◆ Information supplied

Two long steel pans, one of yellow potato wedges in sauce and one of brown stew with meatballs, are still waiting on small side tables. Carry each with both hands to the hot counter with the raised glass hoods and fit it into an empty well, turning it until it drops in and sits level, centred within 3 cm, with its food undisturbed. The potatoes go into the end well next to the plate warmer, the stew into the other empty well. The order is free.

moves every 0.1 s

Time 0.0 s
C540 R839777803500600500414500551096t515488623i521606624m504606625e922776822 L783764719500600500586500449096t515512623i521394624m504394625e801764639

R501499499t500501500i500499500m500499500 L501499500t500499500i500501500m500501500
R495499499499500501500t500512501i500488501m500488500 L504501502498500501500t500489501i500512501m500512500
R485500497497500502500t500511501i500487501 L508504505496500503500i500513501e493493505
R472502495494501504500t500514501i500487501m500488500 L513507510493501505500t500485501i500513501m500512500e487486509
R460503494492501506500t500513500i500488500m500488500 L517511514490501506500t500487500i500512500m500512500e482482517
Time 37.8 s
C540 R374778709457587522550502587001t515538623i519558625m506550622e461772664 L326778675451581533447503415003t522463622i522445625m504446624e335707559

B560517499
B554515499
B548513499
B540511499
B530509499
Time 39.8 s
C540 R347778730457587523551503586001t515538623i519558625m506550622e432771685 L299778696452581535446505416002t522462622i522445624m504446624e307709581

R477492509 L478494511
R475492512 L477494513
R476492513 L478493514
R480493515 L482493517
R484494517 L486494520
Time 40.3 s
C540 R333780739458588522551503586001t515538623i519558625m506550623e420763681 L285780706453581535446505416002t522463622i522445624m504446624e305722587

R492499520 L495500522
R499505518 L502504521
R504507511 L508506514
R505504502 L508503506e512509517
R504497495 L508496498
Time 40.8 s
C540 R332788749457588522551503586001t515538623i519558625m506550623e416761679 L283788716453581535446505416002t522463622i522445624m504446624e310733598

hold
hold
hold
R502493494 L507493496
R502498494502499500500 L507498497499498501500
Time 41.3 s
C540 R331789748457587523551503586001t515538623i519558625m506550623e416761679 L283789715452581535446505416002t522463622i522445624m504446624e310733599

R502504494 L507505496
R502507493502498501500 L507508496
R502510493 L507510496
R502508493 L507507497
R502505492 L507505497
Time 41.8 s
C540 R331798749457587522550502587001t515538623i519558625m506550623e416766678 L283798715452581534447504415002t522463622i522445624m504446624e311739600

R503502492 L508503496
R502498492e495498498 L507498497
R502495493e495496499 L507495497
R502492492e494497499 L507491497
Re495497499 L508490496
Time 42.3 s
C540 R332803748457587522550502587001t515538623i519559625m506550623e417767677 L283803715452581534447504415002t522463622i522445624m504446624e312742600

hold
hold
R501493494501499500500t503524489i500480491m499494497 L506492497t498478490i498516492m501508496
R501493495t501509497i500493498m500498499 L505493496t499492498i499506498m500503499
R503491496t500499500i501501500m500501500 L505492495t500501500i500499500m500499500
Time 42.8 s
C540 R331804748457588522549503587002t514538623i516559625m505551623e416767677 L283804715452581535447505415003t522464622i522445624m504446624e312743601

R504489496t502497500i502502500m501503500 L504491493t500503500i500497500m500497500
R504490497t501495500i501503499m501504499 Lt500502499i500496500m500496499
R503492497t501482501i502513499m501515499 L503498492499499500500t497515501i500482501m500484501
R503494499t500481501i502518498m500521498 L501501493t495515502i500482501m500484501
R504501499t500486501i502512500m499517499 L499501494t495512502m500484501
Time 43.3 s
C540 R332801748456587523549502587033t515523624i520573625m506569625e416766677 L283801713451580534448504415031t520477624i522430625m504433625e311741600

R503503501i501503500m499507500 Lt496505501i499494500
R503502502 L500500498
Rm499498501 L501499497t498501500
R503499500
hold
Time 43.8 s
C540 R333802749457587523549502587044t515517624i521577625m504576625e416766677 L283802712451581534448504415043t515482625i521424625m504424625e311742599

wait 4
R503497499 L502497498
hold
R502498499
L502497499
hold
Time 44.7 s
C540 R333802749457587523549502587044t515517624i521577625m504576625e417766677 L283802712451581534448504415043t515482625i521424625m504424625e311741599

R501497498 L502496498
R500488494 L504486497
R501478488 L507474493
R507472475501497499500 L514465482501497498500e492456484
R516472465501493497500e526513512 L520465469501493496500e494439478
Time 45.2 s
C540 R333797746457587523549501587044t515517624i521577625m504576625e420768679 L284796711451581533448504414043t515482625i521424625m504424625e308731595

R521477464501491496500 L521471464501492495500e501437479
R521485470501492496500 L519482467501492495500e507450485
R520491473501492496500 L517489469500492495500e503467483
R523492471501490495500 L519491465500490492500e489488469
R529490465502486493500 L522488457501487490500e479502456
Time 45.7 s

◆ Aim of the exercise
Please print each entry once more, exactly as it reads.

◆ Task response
Two long steel pans, one of yellow potato wedges in sauce and one of brown stew with meatballs, are still waiting on small side tables. Carry each with both hands to the hot counter with the raised glass hoods and fit it into an empty well, turning it until it drops in and sits level, centred within 3 cm, with its food undisturbed. The potatoes go into the end well next to the plate warmer, the stew into the other empty well. The order is free.

moves every 0.1 s

Time 0.0 s
C540 R839777803500600500414500551096t515488623i521606624m504606625e922776822 L783764719500600500586500449096t515512623i521394624m504394625e801764639

R501499499t500501500i500499500m500499500 L501499500t500499500i500501500m500501500
R495499499499500501500t500512501i500488501m500488500 L504501502498500501500t500489501i500512501m500512500
R485500497497500502500t500511501i500487501 L508504505496500503500i500513501e493493505
R472502495494501504500t500514501i500487501m500488500 L513507510493501505500t500485501i500513501m500512500e487486509
R460503494492501506500t500513500i500488500m500488500 L517511514490501506500t500487500i500512500m500512500e482482517
Time 37.8 s
C540 R374778709457587522550502587001t515538623i519558625m506550622e461772664 L326778675451581533447503415003t522463622i522445625m504446624e335707559

B560517499
B554515499
B548513499
B540511499
B530509499
Time 39.8 s
C540 R347778730457587523551503586001t515538623i519558625m506550622e432771685 L299778696452581535446505416002t522462622i522445624m504446624e307709581

R477492509 L478494511
R475492512 L477494513
R476492513 L478493514
R480493515 L482493517
R484494517 L486494520
Time 40.3 s
C540 R333780739458588522551503586001t515538623i519558625m506550623e420763681 L285780706453581535446505416002t522463622i522445624m504446624e305722587

R492499520 L495500522
R499505518 L502504521
R504507511 L508506514
R505504502 L508503506e512509517
R504497495 L508496498
Time 40.8 s
C540 R332788749457588522551503586001t515538623i519558625m506550623e416761679 L283788716453581535446505416002t522463622i522445624m504446624e310733598

hold
hold
hold
R502493494 L507493496
R502498494502499500500 L507498497499498501500
Time 41.3 s
C540 R331789748457587523551503586001t515538623i519558625m506550623e416761679 L283789715452581535446505416002t522463622i522445624m504446624e310733599

R502504494 L507505496
R502507493502498501500 L507508496
R502510493 L507510496
R502508493 L507507497
R502505492 L507505497
Time 41.8 s
C540 R331798749457587522550502587001t515538623i519558625m506550623e416766678 L283798715452581534447504415002t522463622i522445624m504446624e311739600

R503502492 L508503496
R502498492e495498498 L507498497
R502495493e495496499 L507495497
R502492492e494497499 L507491497
Re495497499 L508490496
Time 42.3 s
C540 R332803748457587522550502587001t515538623i519559625m506550623e417767677 L283803715452581534447504415002t522463622i522445624m504446624e312742600

hold
hold
R501493494501499500500t503524489i500480491m499494497 L506492497t498478490i498516492m501508496
R501493495t501509497i500493498m500498499 L505493496t499492498i499506498m500503499
R503491496t500499500i501501500m500501500 L505492495t500501500i500499500m500499500
Time 42.8 s
C540 R331804748457588522549503587002t514538623i516559625m505551623e416767677 L283804715452581535447505415003t522464622i522445624m504446624e312743601

R504489496t502497500i502502500m501503500 L504491493t500503500i500497500m500497500
R504490497t501495500i501503499m501504499 Lt500502499i500496500m500496499
R503492497t501482501i502513499m501515499 L503498492499499500500t497515501i500482501m500484501
R503494499t500481501i502518498m500521498 L501501493t495515502i500482501m500484501
R504501499t500486501i502512500m499517499 L499501494t495512502m500484501
Time 43.3 s
C540 R332801748456587523549502587033t515523624i520573625m506569625e416766677 L283801713451580534448504415031t520477624i522430625m504433625e311741600

R503503501i501503500m499507500 Lt496505501i499494500
R503502502 L500500498
Rm499498501 L501499497t498501500
R503499500
hold
Time 43.8 s
C540 R333802749457587523549502587044t515517624i521577625m504576625e416766677 L283802712451581534448504415043t515482625i521424625m504424625e311742599

wait 4
R503497499 L502497498
hold
R502498499
L502497499
hold
Time 44.7 s
C540 R333802749457587523549502587044t515517624i521577625m504576625e417766677 L283802712451581534448504415043t515482625i521424625m504424625e311741599

R501497498 L502496498
R500488494 L504486497
R501478488 L507474493
R507472475501497499500 L514465482501497498500e492456484
R516472465501493497500e526513512 L520465469501493496500e494439478
Time 45.2 s
C540 R333797746457587523549501587044t515517624i521577625m504576625e420768679 L284796711451581533448504414043t515482625i521424625m504424625e308731595

R521477464501491496500 L521471464501492495500e501437479
R521485470501492496500 L519482467501492495500e507450485
R520491473501492496500 L517489469500492495500e503467483
R523492471501490495500 L519491465500490492500e489488469
R529490465502486493500 L522488457501487490500e479502456
Time 45.7 s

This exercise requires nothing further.